What is happening during the warm up step?
Autoscaling is first temporarily disabled before any warmup starts (making the current number of instances of the web app "fixed") to avoid any unnecessary scaleouts that could otherwise be triggered by the warmup process. After that the first part of a Azure web app "swap with preview" is initiated which ensures that the deployment slot created during the deployment process will be ready to receive production traffic after the swap is completed and avoid any restarts of the web app.
Once that has finished the application initialization process will begin automatically within each individual instance of the web application. On top of this, the deployment engine will also perform a couple of checks to try to validate that this process works as expected. First, each individual instance's local cache status is verified to ensure the best possible performance and stability of the web app once it's swapped.

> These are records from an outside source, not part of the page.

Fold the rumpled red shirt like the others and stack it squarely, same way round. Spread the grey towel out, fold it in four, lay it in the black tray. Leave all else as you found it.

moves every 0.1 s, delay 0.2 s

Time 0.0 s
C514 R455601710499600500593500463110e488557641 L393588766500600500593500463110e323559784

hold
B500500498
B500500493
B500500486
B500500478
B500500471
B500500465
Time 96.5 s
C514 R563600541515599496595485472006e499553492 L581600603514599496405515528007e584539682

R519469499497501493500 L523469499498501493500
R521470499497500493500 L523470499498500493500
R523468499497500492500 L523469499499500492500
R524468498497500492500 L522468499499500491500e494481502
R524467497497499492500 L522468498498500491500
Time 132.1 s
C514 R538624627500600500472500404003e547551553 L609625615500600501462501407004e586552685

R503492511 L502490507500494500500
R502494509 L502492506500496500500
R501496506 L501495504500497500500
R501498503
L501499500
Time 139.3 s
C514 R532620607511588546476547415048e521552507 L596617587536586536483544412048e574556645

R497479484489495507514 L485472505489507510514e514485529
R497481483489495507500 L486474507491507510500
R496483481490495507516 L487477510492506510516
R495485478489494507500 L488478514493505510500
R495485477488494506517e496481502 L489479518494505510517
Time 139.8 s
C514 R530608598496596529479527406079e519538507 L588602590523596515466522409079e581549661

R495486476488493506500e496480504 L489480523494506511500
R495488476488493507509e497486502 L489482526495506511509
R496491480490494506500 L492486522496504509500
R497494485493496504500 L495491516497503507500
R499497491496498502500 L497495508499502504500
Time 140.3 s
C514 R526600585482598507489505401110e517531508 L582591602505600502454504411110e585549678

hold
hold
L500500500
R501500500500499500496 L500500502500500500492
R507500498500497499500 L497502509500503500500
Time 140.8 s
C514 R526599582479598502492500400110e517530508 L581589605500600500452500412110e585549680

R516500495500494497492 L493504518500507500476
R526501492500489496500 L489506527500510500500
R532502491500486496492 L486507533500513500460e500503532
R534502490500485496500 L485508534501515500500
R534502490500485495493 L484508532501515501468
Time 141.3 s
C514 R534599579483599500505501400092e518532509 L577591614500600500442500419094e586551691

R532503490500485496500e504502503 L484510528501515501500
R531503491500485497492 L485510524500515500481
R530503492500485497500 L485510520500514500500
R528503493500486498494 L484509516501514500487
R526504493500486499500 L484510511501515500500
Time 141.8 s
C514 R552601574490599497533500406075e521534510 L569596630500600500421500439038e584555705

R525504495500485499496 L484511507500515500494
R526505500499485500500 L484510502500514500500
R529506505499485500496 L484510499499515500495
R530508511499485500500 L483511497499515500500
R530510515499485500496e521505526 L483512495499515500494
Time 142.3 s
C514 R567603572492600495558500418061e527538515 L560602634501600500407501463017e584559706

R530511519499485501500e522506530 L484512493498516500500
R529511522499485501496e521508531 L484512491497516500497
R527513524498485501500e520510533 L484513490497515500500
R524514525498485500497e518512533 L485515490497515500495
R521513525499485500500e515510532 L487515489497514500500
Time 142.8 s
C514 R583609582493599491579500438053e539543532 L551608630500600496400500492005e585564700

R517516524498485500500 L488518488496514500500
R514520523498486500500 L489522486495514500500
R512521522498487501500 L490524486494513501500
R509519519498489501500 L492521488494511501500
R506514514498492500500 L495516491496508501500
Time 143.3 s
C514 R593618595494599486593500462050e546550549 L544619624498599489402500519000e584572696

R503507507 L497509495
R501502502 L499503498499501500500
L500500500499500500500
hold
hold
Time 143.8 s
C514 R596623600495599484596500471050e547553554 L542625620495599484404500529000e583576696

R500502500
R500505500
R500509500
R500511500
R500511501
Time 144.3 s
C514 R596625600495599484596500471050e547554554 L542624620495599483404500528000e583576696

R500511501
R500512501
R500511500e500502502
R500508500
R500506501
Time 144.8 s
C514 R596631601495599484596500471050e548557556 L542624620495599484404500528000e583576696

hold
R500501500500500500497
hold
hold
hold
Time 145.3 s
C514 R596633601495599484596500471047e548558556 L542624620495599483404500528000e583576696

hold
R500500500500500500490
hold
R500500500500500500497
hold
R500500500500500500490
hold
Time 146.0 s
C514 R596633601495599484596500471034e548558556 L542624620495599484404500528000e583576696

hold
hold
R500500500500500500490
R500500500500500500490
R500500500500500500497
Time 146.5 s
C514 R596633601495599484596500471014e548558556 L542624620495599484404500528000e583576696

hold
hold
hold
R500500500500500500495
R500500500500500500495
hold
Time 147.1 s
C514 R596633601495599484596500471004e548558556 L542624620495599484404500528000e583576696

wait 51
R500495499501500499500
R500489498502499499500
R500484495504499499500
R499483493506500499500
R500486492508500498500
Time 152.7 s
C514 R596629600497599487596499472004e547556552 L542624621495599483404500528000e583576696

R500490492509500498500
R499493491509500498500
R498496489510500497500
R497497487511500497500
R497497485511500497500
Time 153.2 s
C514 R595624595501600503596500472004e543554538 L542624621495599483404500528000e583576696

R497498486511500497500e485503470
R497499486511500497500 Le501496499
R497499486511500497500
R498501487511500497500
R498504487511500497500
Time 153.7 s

The application initialization section is also analyzed to find a suitable hostname that can be used to poll the web app and its instances in the slot and check its response (whenever possible, a feature called routing rules is utilized to be able to use a "real" hostname to reach the deployment slot). Some of the things analyzed in the response are:
- If the header "X-AppInit-WarmingUp" is returned, it means that the Application Initialization engine is still running
- Which web app instance that sent the response, if the response doesn't come from the same instance as the request was sent to, it indicates that the load balancer in Azure has redirected the request because the Application Initialization engine is still running
- If the request times out, or if the instance responds with errors, it could potentially indicate that the Application Initialization engine is still running and therefor the process will keep polling the site until the response changes or if a timeout value is met
Once all instances of the web app have been validated successfully (or if the timeout value has been met), the deployment will continue with re-enabling autoscaling and allow the site to be swapped after a manual validation.
What can be done to speed this up?
Local cache
When it comes to local cache, the only thing that can be done to make this as quick as possible is to keep the web app file size as small as possible, it's otherwise an internal process in Azure that could potentially be affected by for example network congestion in the underlying infrastructure.
Local cache can sometimes take only a few seconds to be ready, but it could also take several minutes. There is no guarantee that it will be ready on all instances at the same time, which is why the deployment engine will check all of them individually.
Application Initialization
The amount of time the application initialization process takes is highly dependent on the site and how quickly it starts, it's also affected by the number of links that have been added to the applicationInitialization-section of course, especially if each page takes a significant time to load (it's run sequentially).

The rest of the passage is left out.